Les animaux des grands espaces nord-américains

Cet été, deux grandes distinctions ont salué la persévérance des frères Singer. Le site mosellan a intégré pour la première fois le prestigieux classement des Diamond ThemePark Awards, en se classant 5ème meilleur parc animalier d’Europe. Parallèlement, ses 46 hébergements (218 lits) se sont vus décerner le label écologique européen « Ecolabel », par l’association française de normalisation Afnor.
Pierre Singer évoque l’événement dans la « grange », un espace commun partagé par les occupants des 17 nouveaux logements du « Nouveau monde ». Les 8,5 hectares affectés aux animaux des grands espaces nord-américains ont été inaugurés il y a un an pour un investissement de 14,5 millions d’€ soutenu par le Conseil départemental de Moselle.
Au pied du bâtiment tout de bois revêtu, pendant notre visite, un ours noir américain de 150 kg vaquait à ses occupations. Aucun décalage dans cette cohabitation entre animaux d’Europe et d’Amérique du nord jugent les propriétaires des lieux. « Les ours noirs, bisons américains, ratons-laveurs et autres coyotes vivent dans les mêmes zones bioclimatiques que les espèces européennes », argumente Pierre Singer. Cette incursion outre-Atlantique est une forme de retour aux sources pour celui qui, jeune homme, rêvait de créer un Village Western en hommage à Buffalo Bill et son spectacle géant passé par la Lorraine en 1905. Franck Mack, créateur du parc de loisirs Europa Park à Rust (Allemagne) l’en aurait dissuadé, l’incitant à poursuivre l’aventure familiale, moins gourmande en capitaux.

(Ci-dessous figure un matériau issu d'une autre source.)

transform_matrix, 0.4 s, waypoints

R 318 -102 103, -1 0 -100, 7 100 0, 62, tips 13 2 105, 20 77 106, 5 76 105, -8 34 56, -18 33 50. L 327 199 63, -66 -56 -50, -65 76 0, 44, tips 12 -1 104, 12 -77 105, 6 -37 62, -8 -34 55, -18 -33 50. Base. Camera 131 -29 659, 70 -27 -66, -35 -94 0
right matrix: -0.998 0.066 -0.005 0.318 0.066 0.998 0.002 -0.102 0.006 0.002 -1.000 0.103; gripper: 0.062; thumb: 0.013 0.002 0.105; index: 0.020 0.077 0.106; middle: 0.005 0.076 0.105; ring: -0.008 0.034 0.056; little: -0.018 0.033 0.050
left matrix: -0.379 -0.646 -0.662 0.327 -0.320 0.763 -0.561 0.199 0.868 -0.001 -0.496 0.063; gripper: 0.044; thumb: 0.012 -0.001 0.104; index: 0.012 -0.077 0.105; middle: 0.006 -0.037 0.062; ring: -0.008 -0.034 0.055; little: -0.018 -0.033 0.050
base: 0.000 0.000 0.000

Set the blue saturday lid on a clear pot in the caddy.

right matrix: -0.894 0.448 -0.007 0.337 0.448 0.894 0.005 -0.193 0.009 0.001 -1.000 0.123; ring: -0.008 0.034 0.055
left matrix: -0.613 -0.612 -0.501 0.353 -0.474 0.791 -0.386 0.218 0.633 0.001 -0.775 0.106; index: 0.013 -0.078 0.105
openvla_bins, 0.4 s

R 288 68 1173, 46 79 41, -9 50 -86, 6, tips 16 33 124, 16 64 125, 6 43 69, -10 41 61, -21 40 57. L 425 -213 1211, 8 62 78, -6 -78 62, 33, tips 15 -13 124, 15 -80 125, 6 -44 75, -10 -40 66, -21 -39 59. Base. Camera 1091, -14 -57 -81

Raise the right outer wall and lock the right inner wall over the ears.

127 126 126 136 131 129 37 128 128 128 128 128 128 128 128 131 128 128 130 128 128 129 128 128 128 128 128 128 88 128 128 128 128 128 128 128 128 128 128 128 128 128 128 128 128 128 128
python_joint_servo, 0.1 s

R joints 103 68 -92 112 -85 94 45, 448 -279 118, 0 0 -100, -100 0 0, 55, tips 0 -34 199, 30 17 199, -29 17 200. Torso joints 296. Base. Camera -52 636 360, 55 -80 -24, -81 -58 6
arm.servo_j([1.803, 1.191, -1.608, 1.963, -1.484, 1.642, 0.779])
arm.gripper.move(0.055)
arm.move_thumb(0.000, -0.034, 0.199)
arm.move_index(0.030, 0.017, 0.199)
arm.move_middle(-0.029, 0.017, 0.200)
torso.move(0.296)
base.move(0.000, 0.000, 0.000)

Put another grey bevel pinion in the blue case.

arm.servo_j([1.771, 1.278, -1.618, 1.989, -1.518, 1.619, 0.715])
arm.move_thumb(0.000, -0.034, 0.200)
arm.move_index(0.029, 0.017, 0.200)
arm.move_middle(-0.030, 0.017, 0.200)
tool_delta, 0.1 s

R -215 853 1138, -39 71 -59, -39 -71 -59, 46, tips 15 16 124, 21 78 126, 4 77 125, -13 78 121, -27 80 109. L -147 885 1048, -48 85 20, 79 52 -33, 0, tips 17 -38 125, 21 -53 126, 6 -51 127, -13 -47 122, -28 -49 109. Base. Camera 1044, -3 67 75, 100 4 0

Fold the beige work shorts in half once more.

Où s’arrêtera Sainte-Croix ? Après avoir frôlé la liquidation en 1989, le parc a trouvé son équilibre économique. Pierre et Laurent Singer gardent les pieds sur terre. « Nous ne souhaitons pas être soumis à la dictature de la nouveauté. Un parc à un million d’entrées ne serait pas vertueux pour l’environnement. » Ils préfèrent défendre un projet de labellisation de leur territoire, le pays de Sarrebourg, au titre de « Réserve mondiale de biosphère » de l’Unesco ou encore susciter des liens avec la recherche universitaire.

Le parc animalier de Sainte-Croix est une société à responsabilité limitée qui emploie 60 salariés en CDI et jusqu’à 120 personnes pendant la saison haute. Son chiffre d’affaires de 12 millions d’€ en 2019 est majoritairement généré par les entrées du parc, 15% provenant des réservations de nuitées. Sa fermeture pendant trois mois en raison de la Covid-19 a entraîné la perte de 3,5 millions d’€ de recettes, mais la fréquentation est bien repartie en juin, l’étendue du parc facilitant l’accueil des visiteurs en respectant les mesures barrières (Conditions pratiques ici ).
« Elle est même en hausse par rapport à l’an dernier sur le mois de juillet. Au niveau des lodges, nous avons 100 % de taux d’occupation cet été, ce qui est mieux que l’année record de 2019 », indique la direction du parc. Pendant le confinement, Sainte-Croix a en effet reçu le soutien de visiteurs qui ont réservé par anticipation des nuitées, mais aussi des entreprises ont investi plus qu’à l’accoutumée dans son Fonds de dotation, créé pour la sauvegarde des espèces et des milieux naturels.